For Visual Echoes, the four members of the 90'x developed a dissonant approach to the visuality of echo. Between home and a house (Mano Svanidze) assembles the photographic work of several people, documenting the process of becoming permanent undergone by a former hospital building used as a temporary shelter for Georgian refugees in Tbilisi. The image captures the transitory character of a space that is put on hold until daily life and habitualization turn it into something called home. Dia log (Giorgi Rodionov) creates a frame for the reverberation of photographic self-representations that emphasize the withdrawal of intimacy and perform a decontextualization in the excessive restaging of a traveling avatar.

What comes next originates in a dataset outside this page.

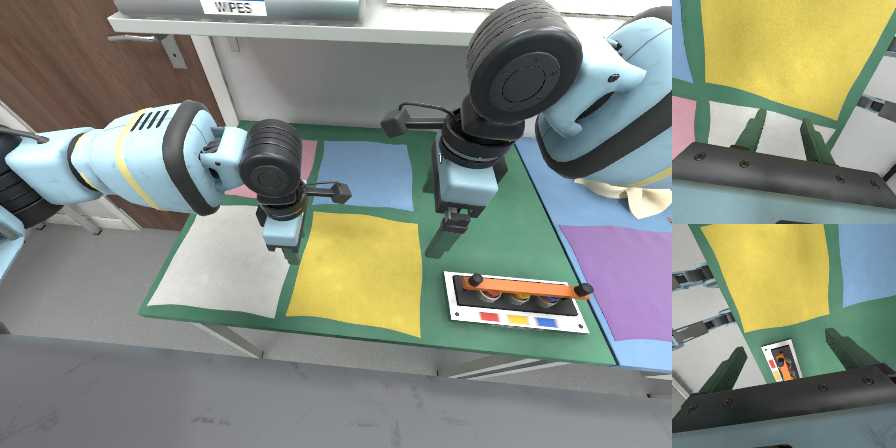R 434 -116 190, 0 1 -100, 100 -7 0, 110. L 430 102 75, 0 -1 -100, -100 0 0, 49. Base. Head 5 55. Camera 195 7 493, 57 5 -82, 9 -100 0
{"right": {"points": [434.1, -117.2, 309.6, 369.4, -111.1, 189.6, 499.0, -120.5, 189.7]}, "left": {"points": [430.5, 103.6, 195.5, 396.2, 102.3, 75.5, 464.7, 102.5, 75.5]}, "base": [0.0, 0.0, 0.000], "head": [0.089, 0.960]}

Paperkiss (Thoma Sukhashvili) probes an archival confrontation with contact announcements published in the 90s in the Georgian newspaper “Word and Deed”, bringing the texts into dialogue with images that amplify the material echo of the traces left by a search for contact on the border between two symbolic systems

Too Foreign (Nino-Ana Samkharadze) investigates how immigration procedures and the administrative violence that goes with them can infiltrate the intimate archive of a romantic relationship. The scrutinization of love by state institutions can alter the parameters of exclusiveness and closeness. The project tracks the form the private takes under the pressure of categorization and the coercion of documentation.